ATTACK PHASE 6 – EVASION
As Noe says, “After initial access, an attacker’s second priority is defense evasion. The ability to remain undetected is critical.” This is where things get a little Spy vs. Spy – the compromised system (hopefully) has some covert defense mechanisms, while the adversaries try their best to sneak around. For example, to keep things “clean,” attackers will remove output directories, CSV files (Comma-separated values) and powerscripts to eliminate any indications of compromise. These evasive techniques highlight the necessity of a layered, defense-in-depth approach to ransomware protection, Noe points out.
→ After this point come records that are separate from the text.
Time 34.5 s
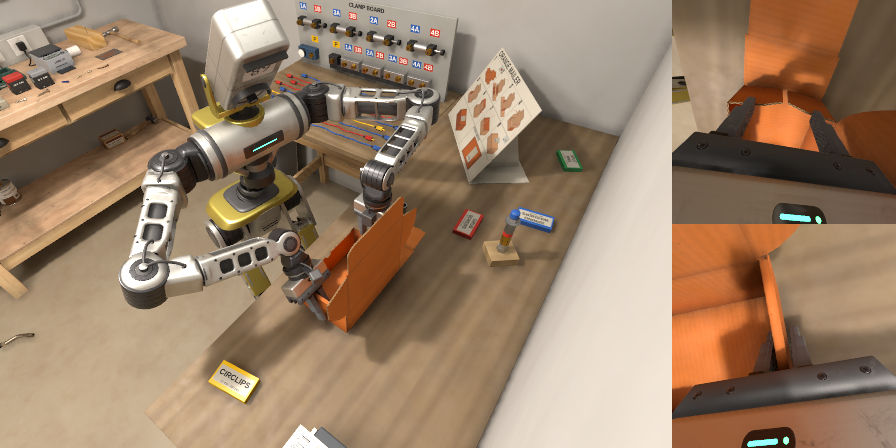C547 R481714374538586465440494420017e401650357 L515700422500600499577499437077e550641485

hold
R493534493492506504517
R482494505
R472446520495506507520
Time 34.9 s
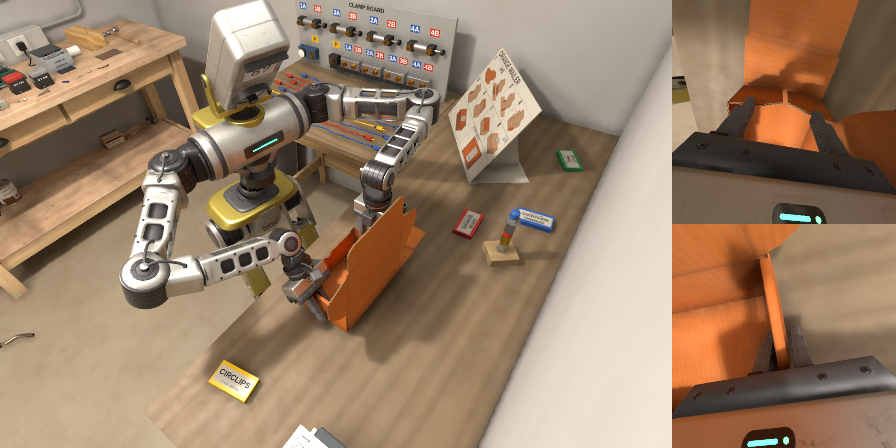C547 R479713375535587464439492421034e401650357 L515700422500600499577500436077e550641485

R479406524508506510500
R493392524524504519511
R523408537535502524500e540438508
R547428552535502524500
ATTACK PHASE 7 – CREDENTIAL ACCESS
This ransomware attack, like so many others before it, went far beyond desktop mirroring and hashdump-diving for passwords. It targeted privileged credentials that gave the adversary far-reaching administrative access to sensitive data and systems.
This is why, Noe stresses, privileged access management controls that grant users the minimum set of rights are an essential part of that layered security approach — and contribute to the broader “trust nothing, verify everything” Zero Trust philosophy.
The Next Big Attack Probably Won’t Look Like This
While the MITRE ATT&CK framework is indeed useful, it has to be a fluid resource — a starting point. Attackers are constantly innovating, and each attack follows its own path. There’s a constant stream of new techniques emerging in the wild — from biohacking to ransomware-as-a-service innovations, but also the occasional return of old tricks, too. As Noe explains, “We’re seeing brand new ways of zipping files that include Javascript that executes when you unzip. We’ve seen that before, but it’s been a long time since attackers have gone after compression this way.”
So in the words of our cybersecurity philosopher Len Noe, being proactive, being creative and thinking like an attacker are necessary approaches to cybersecurity. But, it’s how we balance tackling the knowns and preparing for the unknowns that will not only help win battles against attackers, it could just help win the war.